First of all we notice that for any color (blue or yellow) the sum of height/width (or width/height) ratios is always at least $1/2$.

Indeed, since all dimensions do not exceed $1$, we have (e.g., for blue color) $$ \sum \frac{w_i}{h_i} \geqslant \sum w_i h_i = \frac 12 \,. $$ as the final sum is the total area of all blue rectangles.

Second, we observe that either the blue rectangles connect the left and the right sides of the square, or the yellow rectangles connect the top and the bottom sides. We leave that as an exercise for the readers :) (Actually, as you will see below, it would suffice to show that either the sum of all blue widths or the sum of all yellow heights is at least $1$.)

Without loss of generality, assume that the blue rectangles connect the lateral sides of the large square. Then we intend to prove that $$ \sum \frac{w_i}{h_i} \geqslant 2 \,, $$ where the summation is done over the blue squares. Combining that with the inequality $\sum h_i/w_i \geqslant 1/2$ for the yellow squares we will have the required result, namely that the overall sum is always at least $5/2$.

Since the projections of the blue squares onto the bottom side must cover it completely, we have $\sum w_i \geqslant 1$. We also have $\sum w_ih_i = 1/2$. Now all we need is the following fact.
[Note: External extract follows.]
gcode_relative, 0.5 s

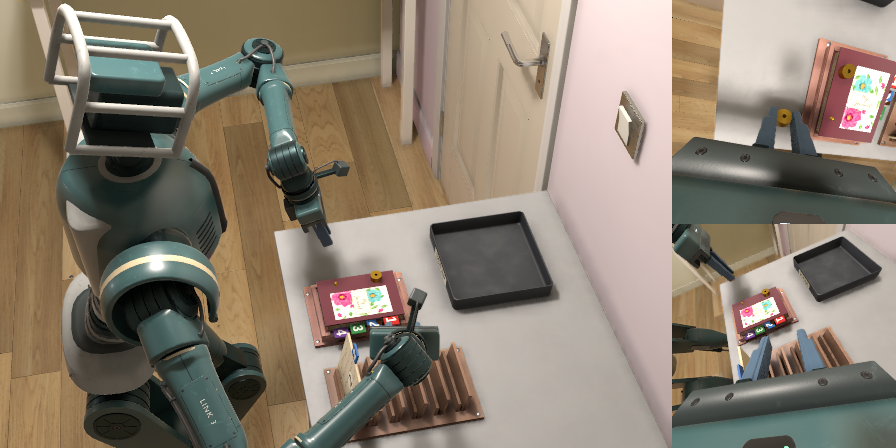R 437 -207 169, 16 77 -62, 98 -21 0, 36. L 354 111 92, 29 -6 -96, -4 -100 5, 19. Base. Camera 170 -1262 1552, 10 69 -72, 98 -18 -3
Lemma. Two finite sequences of positive numbers $\{w_i\}$ and $\{h_i\}$, i = $1$, ... , $n$ are such that $$ \sum w_i = W, \qquad \sum w_ih_i = S \,. $$ Then $$ \sum \frac{w_i}{h_i} \geqslant \frac{W^2}S \,. $$

Proof. We will use the well-known Jensen's inequality (which follows from the geometric convexity of the area above the graph of any convex function) for function $f(x) = 1/x$. That gives us $$ \sum \frac{w_i}W f(h_i) \geqslant f \left( \sum \frac{w_i}W h_i \right) \,. $$ In other words $$ \frac1W \sum \frac{w_i}{h_i} \geqslant \frac1{\sum \frac{w_i}W h_i } = \frac{W}{\sum w_i h_i} = \frac WS \,. $$ and the required inequality immediately follows. $\square$

Applying this lemma to our case where $W \geqslant 1$ and $S = 1/2$ completes our solution.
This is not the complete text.